De bloemen van de robinia leveren nectar, dat door bijen wordt verwerkt tot acaciahoning. De bloemen worden gebruikt voor de bereiding van jam of om ze door meel te halen en dan licht te bakken. De bloemen worden ook gebruikt voor het maken van parfum.
Giftigheid
Behalve de bloemen zijn alle bestanddelen, maar vooral de schors, jonge twijgjes en zaden giftig, vooral voor paarden. Bij het bewerken van het hout kan stof vrijkomen dat leidt tot misselijkheid, hoofdpijn en braakneigingen. Het kan leiden tot verwijde pupillen, braken en diarree.
Hout
(zie ook de houtsoort, Robinia)
Als productieboom levert hij hardhout van duurzaamheidsklasse 1 met een zeer hoge weerstand tegen aantasting door insecten en rot. Voor een nog hogere weerstand wordt het hout soms bewerkt met speciale soorten olie, zoals bij andere soorten hardhout ook wel gebeurt. Het kernhout van de robinia is bruinig tot groenig geel, het spinthout is wit en slechts enkele jaarringen dik.
Er is in Nederland met robinia een netto economische opbrengst van zaaghout mogelijk na minimaal 30 à 35 jaar. Er zijn tussenopbrengsten uit dunningen mogelijk van paalhout. Het paalhout rot niet snel en is duurzamer dan sommige soorten geïmpregneerd hout. De robinia heeft echter een grillige groei en de snoei is daardoor arbeidsintensief vakwerk.

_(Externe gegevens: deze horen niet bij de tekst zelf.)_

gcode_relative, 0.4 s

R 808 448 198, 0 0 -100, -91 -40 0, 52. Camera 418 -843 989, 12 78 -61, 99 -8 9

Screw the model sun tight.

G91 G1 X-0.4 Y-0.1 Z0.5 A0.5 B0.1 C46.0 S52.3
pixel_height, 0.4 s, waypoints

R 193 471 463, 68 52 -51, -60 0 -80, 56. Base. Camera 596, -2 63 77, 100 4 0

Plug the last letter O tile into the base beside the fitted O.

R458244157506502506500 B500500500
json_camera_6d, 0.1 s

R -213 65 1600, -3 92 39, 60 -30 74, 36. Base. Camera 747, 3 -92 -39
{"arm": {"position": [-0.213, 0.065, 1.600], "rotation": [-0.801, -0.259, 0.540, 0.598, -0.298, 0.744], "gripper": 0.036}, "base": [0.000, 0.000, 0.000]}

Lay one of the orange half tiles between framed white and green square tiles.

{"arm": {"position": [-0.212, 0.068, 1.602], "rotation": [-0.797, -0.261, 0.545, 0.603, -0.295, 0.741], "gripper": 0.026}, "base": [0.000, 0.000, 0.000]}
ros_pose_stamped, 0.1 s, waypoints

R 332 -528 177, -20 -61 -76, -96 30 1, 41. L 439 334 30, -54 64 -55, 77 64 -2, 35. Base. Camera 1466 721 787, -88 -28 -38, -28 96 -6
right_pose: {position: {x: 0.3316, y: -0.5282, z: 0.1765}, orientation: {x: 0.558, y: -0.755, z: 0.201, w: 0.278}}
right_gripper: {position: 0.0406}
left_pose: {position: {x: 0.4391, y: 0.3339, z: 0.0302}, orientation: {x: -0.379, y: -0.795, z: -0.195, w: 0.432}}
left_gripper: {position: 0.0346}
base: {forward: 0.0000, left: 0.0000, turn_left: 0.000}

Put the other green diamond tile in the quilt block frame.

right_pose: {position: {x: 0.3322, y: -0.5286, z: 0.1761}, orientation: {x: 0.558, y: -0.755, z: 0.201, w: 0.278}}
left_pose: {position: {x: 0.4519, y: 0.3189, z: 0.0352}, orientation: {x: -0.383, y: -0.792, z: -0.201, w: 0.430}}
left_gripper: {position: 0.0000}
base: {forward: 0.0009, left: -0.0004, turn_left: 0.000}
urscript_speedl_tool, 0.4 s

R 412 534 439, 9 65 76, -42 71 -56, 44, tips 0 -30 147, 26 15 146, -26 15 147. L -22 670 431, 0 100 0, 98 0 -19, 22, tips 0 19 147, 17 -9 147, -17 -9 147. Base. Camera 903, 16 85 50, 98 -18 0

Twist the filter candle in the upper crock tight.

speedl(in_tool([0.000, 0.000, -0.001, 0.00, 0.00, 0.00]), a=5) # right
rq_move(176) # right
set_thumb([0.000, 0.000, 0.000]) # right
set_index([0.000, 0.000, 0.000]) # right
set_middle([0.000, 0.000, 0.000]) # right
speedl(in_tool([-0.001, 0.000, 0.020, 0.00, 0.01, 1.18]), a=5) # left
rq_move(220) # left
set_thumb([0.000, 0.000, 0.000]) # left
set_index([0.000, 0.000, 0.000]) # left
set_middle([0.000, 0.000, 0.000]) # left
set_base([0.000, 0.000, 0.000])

Reeds vroeg werd robiniahout vanwege zijn duurzaamheid gewaardeerd als steun voor wijnranken en vanwege zijn hardheid en sterkte (robinia is sterker dan eik) als grondstof voor wielspaken, laddersporten, houten kamwielen, nagels, pinnen en meubels, met name tuinmeubels; tegenwoordig ook wel voor speeltoestellen (buiten).. Sinds het Europees importverbod voor niet duurzaam geteeld tropisch hardhout uit 2000 gaat het ook de concurrentie aan met soorten als teak en meranti. Grote robinia-plantages zijn er in Polen, Slowakije en vooral Hongarije. Robinia is het meest duurzame hout dat in West-Europa kan groeien. Het hout is, vanwege de grillige groei, moeilijk in grotere maten te krijgen. Daarnaast vereist het zorgvuldige droging omdat het nogal werkt, het neigt tot kromtrekken en barsten.
Ecologie
Robinia is in Europa een exoot. Doordat hij snel groeit, een enorme kiemkracht heeft en er massaal nieuwe bomen opschieten vanuit de wortels, is hij invasief en zorgt hij voor bodemverrijking door het afzetten van stikstof in de bodem en daardoor voor verruiging. Hierdoor komen inheemse planten die leven op armere bodems in het gedrang en vermindert de biodiversiteit. Uit natuurbeschermingsoverwegingen wordt de boom dan ook bestreden.
De robiniagalmug (Obolodiplosis robiniae), die het blad van robinia's aantast, is bezig aan een snelle opmars door Europa en Azië. In 2003 werd de soort ontdekt in Italië, sinds 2005 wordt ze gevonden in België en in 2007 werd het insect ook aangetroffen op veel plaatsen in Nederland. Deze parasiet is afkomstig uit Amerika. De bladminerende microvlinder Phyllonorycter robiniella gebruikt robinia ook als waardplant en de microvlinder Epicallima formosella leeft in rottend hout van robinia en voedt zich met zwammen.
Oudste in Nederland
De robinia bij het Louvre was volgens sommigen niet de eerste robinia in Europa. De boom die nu nog bij kasteel Doorwerth in Gelderland te zien is, zou zijn geplant op 23 januari 1579, ter gelegenheid van de totstandkoming van de Unie van Utrecht. Andere bronnen gaan ervan uit dat de boom in Doorwerth bij de Vrede van Nijmegen in 1678 is geplant. Een bordje bij de boom meldt dat de soort in 1601 door de Fransman Pierre Robin uit het oosten van de Verenigde Staten is meegenomen en niet lang erna in Doorwerth is geplant.